Detail View: Santo Collection:

Creator display: 
Prudencio, Federico (American santero and furniture worker)
Creator role: 
creator
Date display: 
2013
Title: 
Nuestra Señora del Rosario
Title: 
Our Lady of the Rosary
Description: 
Crowned female figure in blue tunic and patterned dress holding a red-robed child (who holds a cross) on her left arm, and a rosary with both hands.
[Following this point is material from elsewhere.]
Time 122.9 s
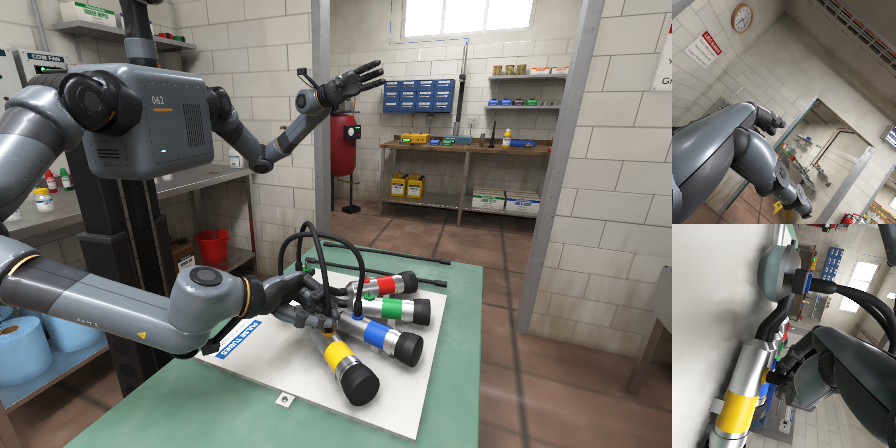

An upturned crescent moon rests at the hem of her gown; she has no legs but is attached to a decorative floral-motif base that sits atop a square, footed base.
Inscription: 
Carved in bottom: Federico Prudencio / 2013
Location name: 
New Mexico
Materials display: 
paint on carved wood (plant material)
Material name: 
paint
Material name: 
wood (plant material)
Source name: 
Thomas J. Steele, S.J.: The Regis University Collection of New Mexico and Colorado Santos.
Subject term: 
Mary, Blessed Virgin, Saint
Work type: 
bultos
Work type: 
sculpture (visual works)
Acquisition note: 
2013, Santa Fe: Spanish Market
Accession number: 
RU0886
Measurements display: 
81.5 x 36.5 x 25.5 cm
Santo Subject: 
Nuestra Señora del Rosario (Our Lady of the Rosary)
Santo Subject Type: 
Female Saints
Feast Day: 
October 7
Patronage: 
Patronage: Acceptance of death in the family (saying the rosary is a central part of velorios [wakes] for the dead; see Lorin Brown, Hispano Folklife of New Mexico(1978), 134-35, where the crucifix of the rosary is the key to the gates of heaven); for peace, for help in danger and protection from accidents.
Note: 
Because of the association of the rosary with the sea victory over the Muslim fleet at Lepanto on 7 October 1571, there is probably by analogy a New Mexican application to conflicts with non-Christian Indian foes. The Spanish-made La Conquistadora of the Santa Fe Cathedral, a sixteenth or early-seventeenth-century Asunción, was made first into a Purísima Concepción and then into a Rosario. It was very much connected with the military reconquest of the colony under De Vargas in 1692-93. Her official name was changed to Our Lady of Peace in 1992. Cortés gave the original Mexican Conquistadora now in Puebla to a Tlascaltecan cacique ally; Holweck, Calendarium Liturgicum Festorum Dei et Dei Matris Mariae (1925), 306; Castro, Artes de Mexico113 (1968), 40-42. The Virgin holds the Niño and a rosary; she is crowned though the Child is usually not; she stands on a crescent moon. Sometimes she is shown giving the rosary to Santo Domingo Guzmán, whose Order of Preachers especially spread the practice of reciting the rosary.